FUNC                                    COUNT                                                                                 09:58:44
tcp:tcp_retransmit_skb                   12

09:58:45
FUNC                                    COUNT                     
tcp:tcp_retransmit_skb                   42

09:58:46
FUNC                                    COUNT                     
tcp:tcp_retransmit_skb                   31

09:58:47
FUNC                                    COUNT                     
tcp:tcp_retransmit_skb                   3631

09:58:48
FUNC                                    COUNT
tcp:tcp_retransmit_skb                   5185

09:58:49
FUNC                                    COUNT                     
tcp:tcp_retransmit_skb                   653

09:58:50
FUNC                                    COUNT                     
tcp:tcp_retransmit_skb                   19

09:58:51
FUNC                                    COUNT                     
tcp:tcp_retransmit_skb                   18

^C
Detaching…

Let’s talk about how we invoked funccount-bpfcc, and then we’ll discuss what it’s telling us. The -i 1 flag tells funccount that we want to count the number of events that occur every 1 second, and the -T flag tells it to print the current time when it shows us a sample. Finally, the 't:tcp:tcp_retransmit_skb' string tells it that we want a count of the tcp_retransmit_skb event in the tcp event namespace.
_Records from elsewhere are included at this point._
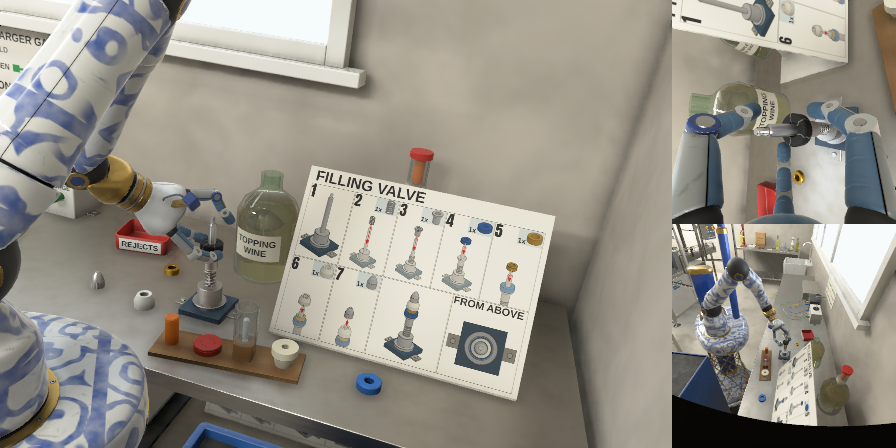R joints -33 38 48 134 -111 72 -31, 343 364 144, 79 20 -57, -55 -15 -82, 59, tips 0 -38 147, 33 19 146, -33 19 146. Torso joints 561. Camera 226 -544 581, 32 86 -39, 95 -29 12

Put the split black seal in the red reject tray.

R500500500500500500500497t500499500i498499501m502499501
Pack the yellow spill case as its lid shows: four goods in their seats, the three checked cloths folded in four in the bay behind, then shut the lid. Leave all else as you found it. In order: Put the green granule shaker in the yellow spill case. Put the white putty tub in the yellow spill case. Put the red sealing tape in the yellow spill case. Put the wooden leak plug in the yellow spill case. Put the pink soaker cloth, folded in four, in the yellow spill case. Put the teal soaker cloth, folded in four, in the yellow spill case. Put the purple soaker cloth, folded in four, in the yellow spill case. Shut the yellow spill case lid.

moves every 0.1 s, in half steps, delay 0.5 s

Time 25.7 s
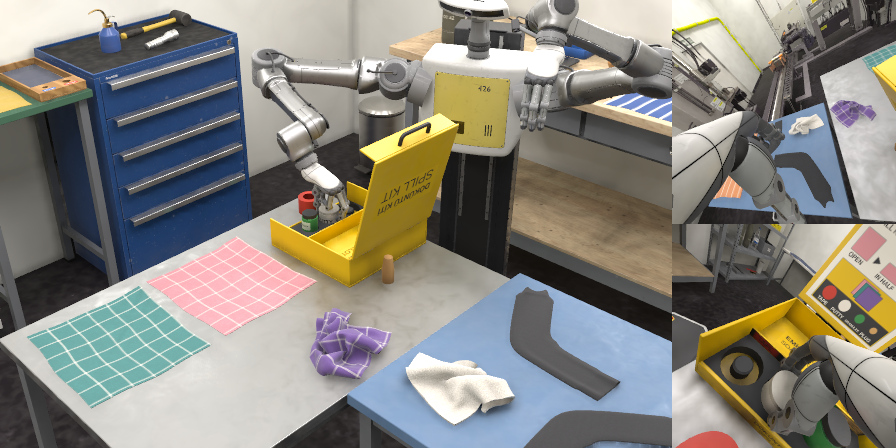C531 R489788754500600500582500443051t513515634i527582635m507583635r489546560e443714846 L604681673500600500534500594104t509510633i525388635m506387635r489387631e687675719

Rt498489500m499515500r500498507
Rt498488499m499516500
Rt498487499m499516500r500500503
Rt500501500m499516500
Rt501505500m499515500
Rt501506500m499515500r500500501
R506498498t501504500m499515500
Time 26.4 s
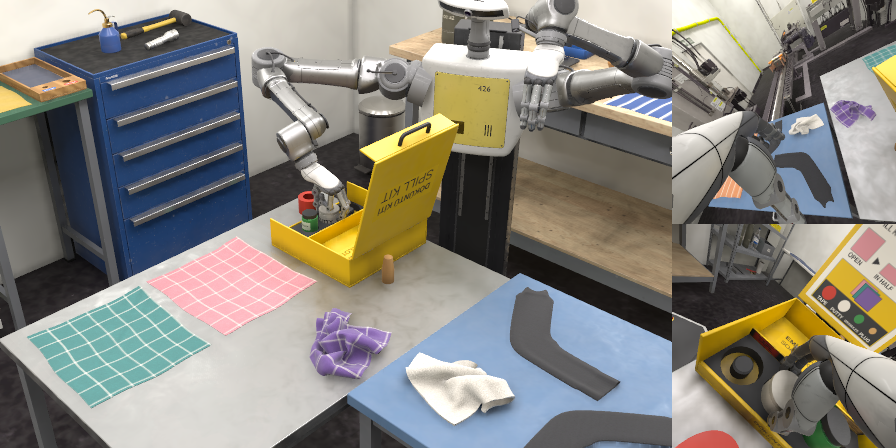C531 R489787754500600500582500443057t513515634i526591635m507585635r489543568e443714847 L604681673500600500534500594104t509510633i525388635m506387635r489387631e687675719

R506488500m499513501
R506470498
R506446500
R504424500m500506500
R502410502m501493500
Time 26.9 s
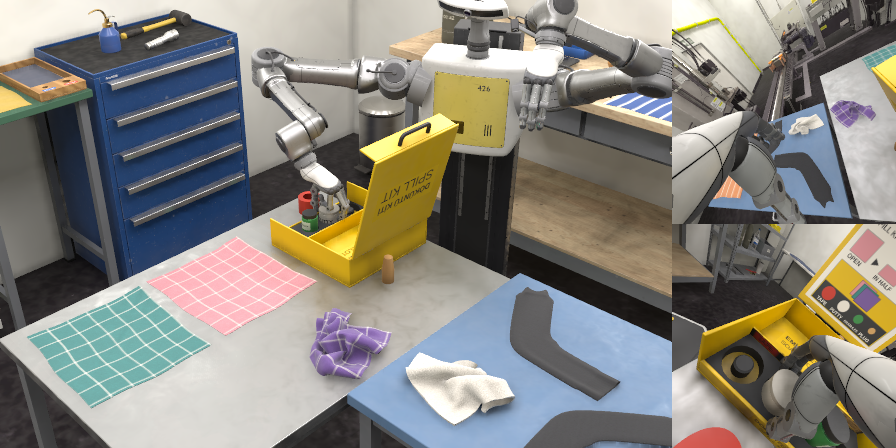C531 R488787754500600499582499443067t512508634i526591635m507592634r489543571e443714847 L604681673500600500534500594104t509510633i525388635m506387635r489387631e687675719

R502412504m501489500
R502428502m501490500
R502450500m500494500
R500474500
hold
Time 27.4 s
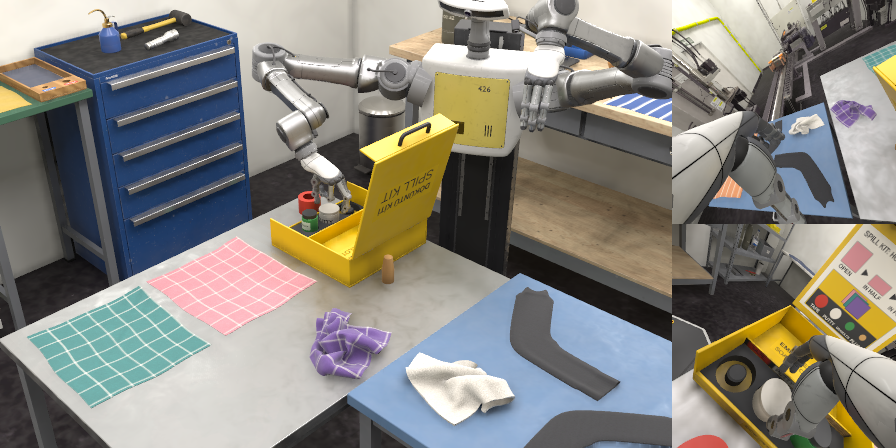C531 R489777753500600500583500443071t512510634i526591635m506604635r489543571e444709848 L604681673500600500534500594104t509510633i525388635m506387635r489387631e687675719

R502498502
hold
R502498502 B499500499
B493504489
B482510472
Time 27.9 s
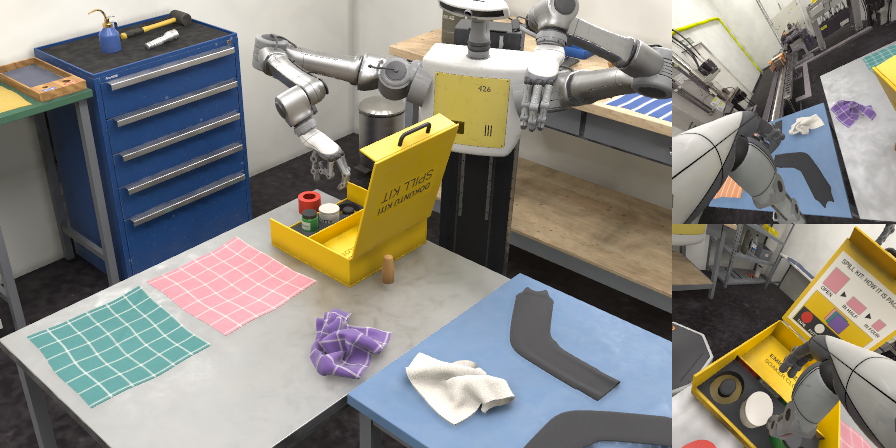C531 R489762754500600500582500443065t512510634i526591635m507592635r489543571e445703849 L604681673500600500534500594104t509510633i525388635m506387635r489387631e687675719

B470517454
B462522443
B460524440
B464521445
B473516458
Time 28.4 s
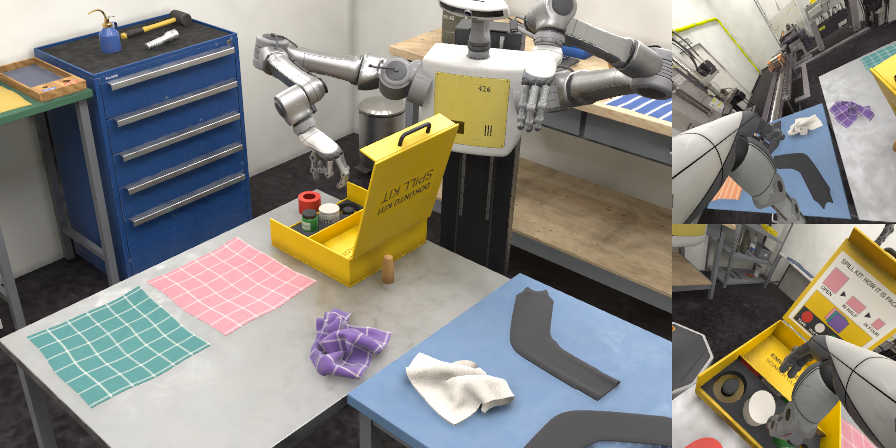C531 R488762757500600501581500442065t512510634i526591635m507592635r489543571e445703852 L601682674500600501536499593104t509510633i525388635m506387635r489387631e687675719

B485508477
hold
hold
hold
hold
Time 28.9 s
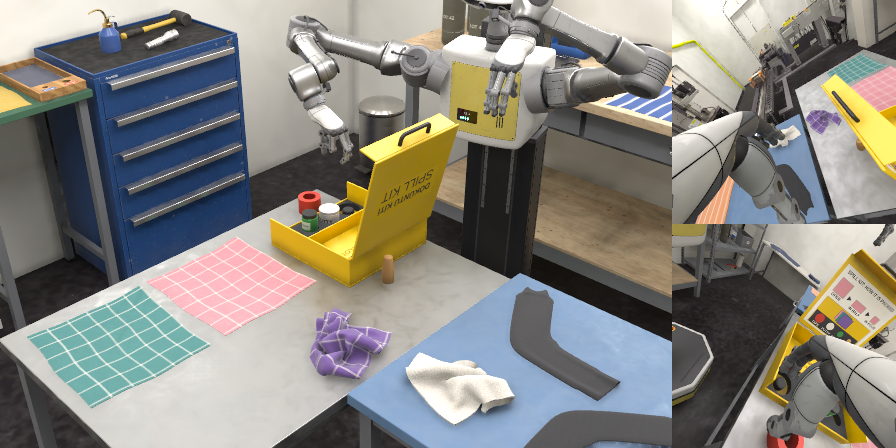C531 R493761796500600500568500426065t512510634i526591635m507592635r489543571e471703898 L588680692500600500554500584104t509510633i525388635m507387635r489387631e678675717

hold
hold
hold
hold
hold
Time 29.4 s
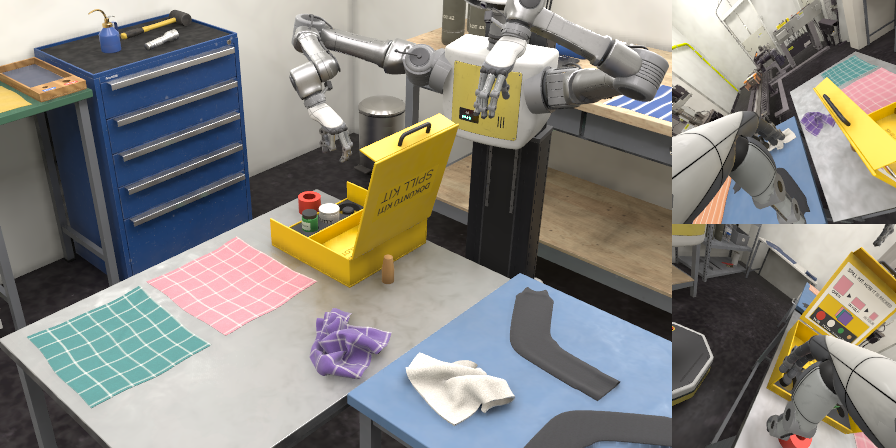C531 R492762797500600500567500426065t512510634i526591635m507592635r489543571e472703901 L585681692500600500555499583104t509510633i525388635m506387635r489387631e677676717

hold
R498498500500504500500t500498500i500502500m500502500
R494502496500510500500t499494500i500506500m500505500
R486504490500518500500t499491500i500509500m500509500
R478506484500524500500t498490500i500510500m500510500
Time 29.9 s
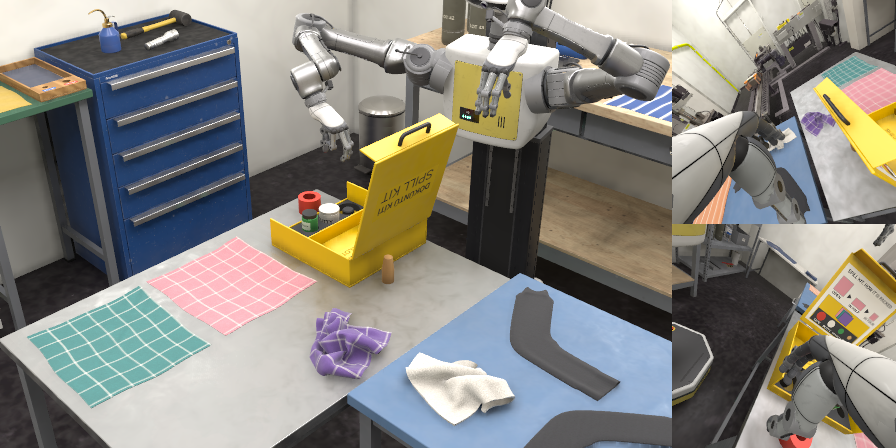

If you didn’t read the Linux kernel event page, this just means that there’s a “TCP retransmit” event hook in the kernel that we can hook into to count the number of times the function is invoked, print stacktraces, print arguments, and do many other useful things.

Looking at the counts, we see that at first there was a period of calm where we only had low double digit numbers of TCP retransmit events, indicating a normal workload for the server in question. Then, there is a 100x + bump in TCP retransmits between 09:58:47 - 09:58:49, followed by a quick return to normalcy. 100x bump. Ouch.

Note that associating the TCP retransmits with applying a KLP was simply a matter of recording when the KLP was being applied, and investigating dmesg to confirm when the kernel was applying the patch:

[ 35927.457289] livepatch: enabling patch 'my_kernel_livepatch'
[ 35928.460032] livepatch: 'livepatch_sample': starting patching
transition
[ 35929.411708] livepatch: 'my_kernel_livepatch': patching complete

Let's figure out what's going on here.

Debugging the cause of the TCP retransmits

Step 1: Profiling the system to see what’s going on

My first thought when debugging this was to see where we were spending most of our time during the patch application. perf makes this dead simple:

# perf record --a -g --all-kernel -- kpatch load --all
loading patch module: /var/lib/kpatch/.../my_patch.ko
waiting (up to 15 seconds) for patch transition to complete...
transition complete (2 seconds)
[ perf record: Woken up 45 times to write data ]
[ perf record: Captured and wrote 16.260 MB perf.data (81590 samples) ]
# ls
perf.data

Like we did for funccount-bpfcc, let’s discuss how we’re invoking the command, and then we’ll take a look at what it’s telling us. perf record is a perf subcommand that collects a “profile” on the system. There are many things that “profile” could mean, such as collecting some performance counters. In our case we passed -g, which directs perf to record callstacks. -a tells perf to profile all of the CPUs on the system rather than a particular subset of CPUs. We don’t yet know what’s happening on the system that’s causing this, so let’s cast as wide of a net as we can to get a high level picture of what’s going on. --all-kernel means that we want to see what’s going on in kernel space. The implication here is of course that perf can also be used to profile userspace programs. Because we’re observing TCP retransmits during a kernel livepatch transition, chances are much higher that this is a bug in kernel space, so let’s start there. Finally, -- kpatch load --all is the command that perf runs, which applies all active livepatches on the system.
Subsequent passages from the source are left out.